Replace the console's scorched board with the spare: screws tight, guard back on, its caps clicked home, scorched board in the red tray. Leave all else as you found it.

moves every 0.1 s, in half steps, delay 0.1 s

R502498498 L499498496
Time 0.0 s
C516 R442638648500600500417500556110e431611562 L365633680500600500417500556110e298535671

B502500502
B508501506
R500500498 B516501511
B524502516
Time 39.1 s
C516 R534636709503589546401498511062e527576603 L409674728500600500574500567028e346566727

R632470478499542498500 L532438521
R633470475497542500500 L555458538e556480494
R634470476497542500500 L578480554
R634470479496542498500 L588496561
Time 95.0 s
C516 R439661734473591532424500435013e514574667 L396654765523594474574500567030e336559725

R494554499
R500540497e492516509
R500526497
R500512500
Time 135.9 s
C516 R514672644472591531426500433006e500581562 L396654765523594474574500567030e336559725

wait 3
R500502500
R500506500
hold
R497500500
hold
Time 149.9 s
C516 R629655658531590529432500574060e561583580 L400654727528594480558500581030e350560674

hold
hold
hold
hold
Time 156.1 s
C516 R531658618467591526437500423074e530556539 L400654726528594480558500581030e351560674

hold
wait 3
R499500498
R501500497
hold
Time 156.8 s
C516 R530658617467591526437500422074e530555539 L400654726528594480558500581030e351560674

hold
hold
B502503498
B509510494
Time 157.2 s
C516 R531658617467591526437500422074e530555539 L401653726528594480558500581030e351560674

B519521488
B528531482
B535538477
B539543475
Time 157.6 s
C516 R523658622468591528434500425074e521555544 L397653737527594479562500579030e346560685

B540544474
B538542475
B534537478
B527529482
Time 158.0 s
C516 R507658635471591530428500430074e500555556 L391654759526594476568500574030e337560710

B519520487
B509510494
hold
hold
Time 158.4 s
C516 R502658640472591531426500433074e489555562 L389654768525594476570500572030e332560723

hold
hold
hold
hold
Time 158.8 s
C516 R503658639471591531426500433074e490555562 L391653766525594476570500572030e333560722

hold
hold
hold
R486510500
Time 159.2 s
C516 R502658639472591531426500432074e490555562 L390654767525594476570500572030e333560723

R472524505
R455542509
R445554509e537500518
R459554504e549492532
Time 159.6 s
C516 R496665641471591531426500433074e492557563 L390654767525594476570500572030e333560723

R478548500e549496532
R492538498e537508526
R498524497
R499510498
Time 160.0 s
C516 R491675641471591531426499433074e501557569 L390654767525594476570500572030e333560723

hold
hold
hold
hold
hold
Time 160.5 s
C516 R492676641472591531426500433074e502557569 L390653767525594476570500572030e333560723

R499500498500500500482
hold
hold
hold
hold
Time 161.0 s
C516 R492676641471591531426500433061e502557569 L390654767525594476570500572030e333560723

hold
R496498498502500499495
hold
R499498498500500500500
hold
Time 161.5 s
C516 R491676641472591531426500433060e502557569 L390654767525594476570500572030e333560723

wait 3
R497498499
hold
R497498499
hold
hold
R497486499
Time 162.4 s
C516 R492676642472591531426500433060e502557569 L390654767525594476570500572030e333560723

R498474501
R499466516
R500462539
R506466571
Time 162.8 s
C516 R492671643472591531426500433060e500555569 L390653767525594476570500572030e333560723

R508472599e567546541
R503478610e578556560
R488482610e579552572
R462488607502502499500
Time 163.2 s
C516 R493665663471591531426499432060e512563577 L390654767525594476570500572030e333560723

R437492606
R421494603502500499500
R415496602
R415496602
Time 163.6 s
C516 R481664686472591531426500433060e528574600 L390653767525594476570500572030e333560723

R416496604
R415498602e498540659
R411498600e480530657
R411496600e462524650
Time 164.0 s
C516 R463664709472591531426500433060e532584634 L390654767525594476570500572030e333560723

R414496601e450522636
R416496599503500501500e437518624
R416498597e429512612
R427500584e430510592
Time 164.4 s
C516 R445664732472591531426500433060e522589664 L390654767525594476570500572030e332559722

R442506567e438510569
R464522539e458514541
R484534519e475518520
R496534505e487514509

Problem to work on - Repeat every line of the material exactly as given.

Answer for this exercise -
Replace the console's scorched board with the spare: screws tight, guard back on, its caps clicked home, scorched board in the red tray. Leave all else as you found it.

moves every 0.1 s, in half steps, delay 0.1 s

R502498498 L499498496
Time 0.0 s
C516 R442638648500600500417500556110e431611562 L365633680500600500417500556110e298535671

B502500502
B508501506
R500500498 B516501511
B524502516
Time 39.1 s
C516 R534636709503589546401498511062e527576603 L409674728500600500574500567028e346566727

R632470478499542498500 L532438521
R633470475497542500500 L555458538e556480494
R634470476497542500500 L578480554
R634470479496542498500 L588496561
Time 95.0 s
C516 R439661734473591532424500435013e514574667 L396654765523594474574500567030e336559725

R494554499
R500540497e492516509
R500526497
R500512500
Time 135.9 s
C516 R514672644472591531426500433006e500581562 L396654765523594474574500567030e336559725

wait 3
R500502500
R500506500
hold
R497500500
hold
Time 149.9 s
C516 R629655658531590529432500574060e561583580 L400654727528594480558500581030e350560674

hold
hold
hold
hold
Time 156.1 s
C516 R531658618467591526437500423074e530556539 L400654726528594480558500581030e351560674

hold
wait 3
R499500498
R501500497
hold
Time 156.8 s
C516 R530658617467591526437500422074e530555539 L400654726528594480558500581030e351560674

hold
hold
B502503498
B509510494
Time 157.2 s
C516 R531658617467591526437500422074e530555539 L401653726528594480558500581030e351560674

B519521488
B528531482
B535538477
B539543475
Time 157.6 s
C516 R523658622468591528434500425074e521555544 L397653737527594479562500579030e346560685

B540544474
B538542475
B534537478
B527529482
Time 158.0 s
C516 R507658635471591530428500430074e500555556 L391654759526594476568500574030e337560710

B519520487
B509510494
hold
hold
Time 158.4 s
C516 R502658640472591531426500433074e489555562 L389654768525594476570500572030e332560723

hold
hold
hold
hold
Time 158.8 s
C516 R503658639471591531426500433074e490555562 L391653766525594476570500572030e333560722

hold
hold
hold
R486510500
Time 159.2 s
C516 R502658639472591531426500432074e490555562 L390654767525594476570500572030e333560723

R472524505
R455542509
R445554509e537500518
R459554504e549492532
Time 159.6 s
C516 R496665641471591531426500433074e492557563 L390654767525594476570500572030e333560723

R478548500e549496532
R492538498e537508526
R498524497
R499510498
Time 160.0 s
C516 R491675641471591531426499433074e501557569 L390654767525594476570500572030e333560723

hold
hold
hold
hold
hold
Time 160.5 s
C516 R492676641472591531426500433074e502557569 L390653767525594476570500572030e333560723

R499500498500500500482
hold
hold
hold
hold
Time 161.0 s
C516 R492676641471591531426500433061e502557569 L390654767525594476570500572030e333560723

hold
R496498498502500499495
hold
R499498498500500500500
hold
Time 161.5 s
C516 R491676641472591531426500433060e502557569 L390654767525594476570500572030e333560723

wait 3
R497498499
hold
R497498499
hold
hold
R497486499
Time 162.4 s
C516 R492676642472591531426500433060e502557569 L390654767525594476570500572030e333560723

R498474501
R499466516
R500462539
R506466571
Time 162.8 s
C516 R492671643472591531426500433060e500555569 L390653767525594476570500572030e333560723

R508472599e567546541
R503478610e578556560
R488482610e579552572
R462488607502502499500
Time 163.2 s
C516 R493665663471591531426499432060e512563577 L390654767525594476570500572030e333560723

R437492606
R421494603502500499500
R415496602
R415496602
Time 163.6 s
C516 R481664686472591531426500433060e528574600 L390653767525594476570500572030e333560723

R416496604
R415498602e498540659
R411498600e480530657
R411496600e462524650
Time 164.0 s
C516 R463664709472591531426500433060e532584634 L390654767525594476570500572030e333560723

R414496601e450522636
R416496599503500501500e437518624
R416498597e429512612
R427500584e430510592
Time 164.4 s
C516 R445664732472591531426500433060e522589664 L390654767525594476570500572030e332559722

R442506567e438510569
R464522539e458514541
R484534519e475518520
R496534505e487514509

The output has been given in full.